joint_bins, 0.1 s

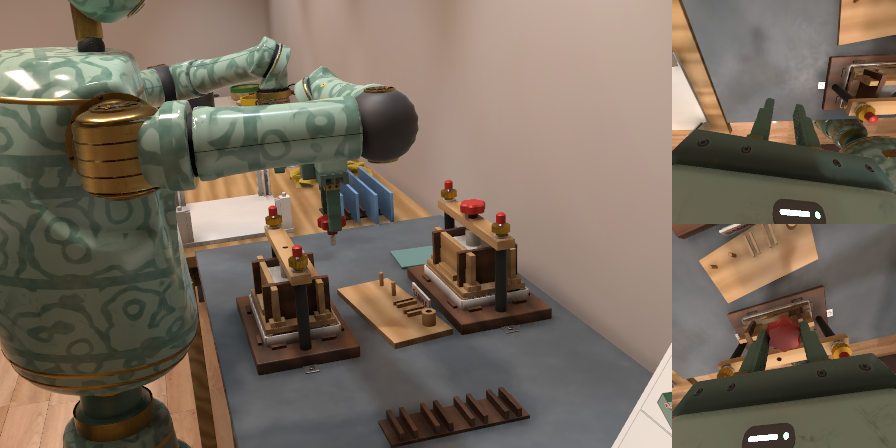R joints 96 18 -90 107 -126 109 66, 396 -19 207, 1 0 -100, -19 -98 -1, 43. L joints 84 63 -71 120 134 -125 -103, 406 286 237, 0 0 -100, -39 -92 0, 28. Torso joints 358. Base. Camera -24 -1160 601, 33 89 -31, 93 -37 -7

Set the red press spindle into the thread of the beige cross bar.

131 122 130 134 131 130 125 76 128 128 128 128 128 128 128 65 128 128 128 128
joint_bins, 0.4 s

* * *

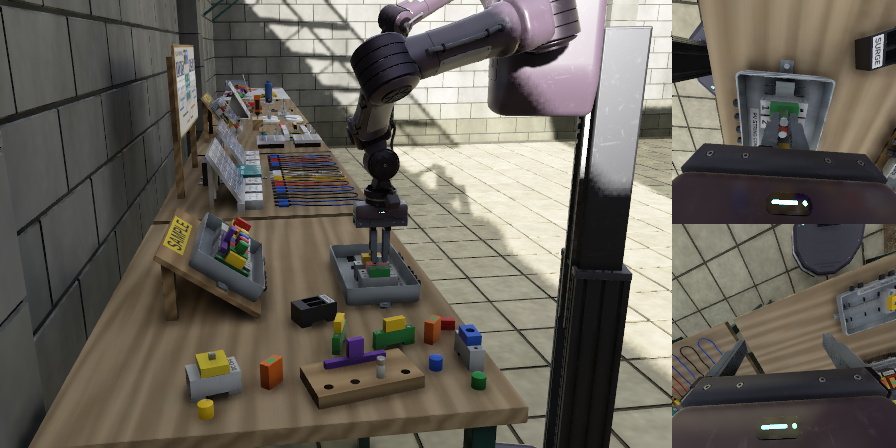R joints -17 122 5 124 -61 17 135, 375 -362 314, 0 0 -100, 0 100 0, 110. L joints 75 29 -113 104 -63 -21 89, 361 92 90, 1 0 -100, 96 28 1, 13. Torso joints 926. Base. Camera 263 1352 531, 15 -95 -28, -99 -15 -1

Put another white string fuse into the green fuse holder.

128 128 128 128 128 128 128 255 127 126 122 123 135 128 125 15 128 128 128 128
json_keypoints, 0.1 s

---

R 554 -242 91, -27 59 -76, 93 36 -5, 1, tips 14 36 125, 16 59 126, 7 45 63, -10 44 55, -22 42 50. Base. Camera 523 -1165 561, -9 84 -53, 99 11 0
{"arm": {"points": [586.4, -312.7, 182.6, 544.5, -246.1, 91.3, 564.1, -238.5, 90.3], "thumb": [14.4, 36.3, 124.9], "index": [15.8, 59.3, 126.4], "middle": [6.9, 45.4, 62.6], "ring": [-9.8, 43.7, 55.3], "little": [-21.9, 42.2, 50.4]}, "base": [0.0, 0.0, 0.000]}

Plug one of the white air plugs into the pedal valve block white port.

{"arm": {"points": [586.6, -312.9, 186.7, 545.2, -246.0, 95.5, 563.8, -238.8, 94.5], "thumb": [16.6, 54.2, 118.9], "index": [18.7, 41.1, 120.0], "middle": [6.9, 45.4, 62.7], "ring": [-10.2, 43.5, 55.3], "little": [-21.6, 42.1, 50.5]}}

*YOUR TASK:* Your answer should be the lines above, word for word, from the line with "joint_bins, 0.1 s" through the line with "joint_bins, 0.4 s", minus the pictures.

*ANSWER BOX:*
joint_bins, 0.1 s

R joints 96 18 -90 107 -126 109 66, 396 -19 207, 1 0 -100, -19 -98 -1, 43. L joints 84 63 -71 120 134 -125 -103, 406 286 237, 0 0 -100, -39 -92 0, 28. Torso joints 358. Base. Camera -24 -1160 601, 33 89 -31, 93 -37 -7

Set the red press spindle into the thread of the beige cross bar.

131 122 130 134 131 130 125 76 128 128 128 128 128 128 128 65 128 128 128 128
joint_bins, 0.4 s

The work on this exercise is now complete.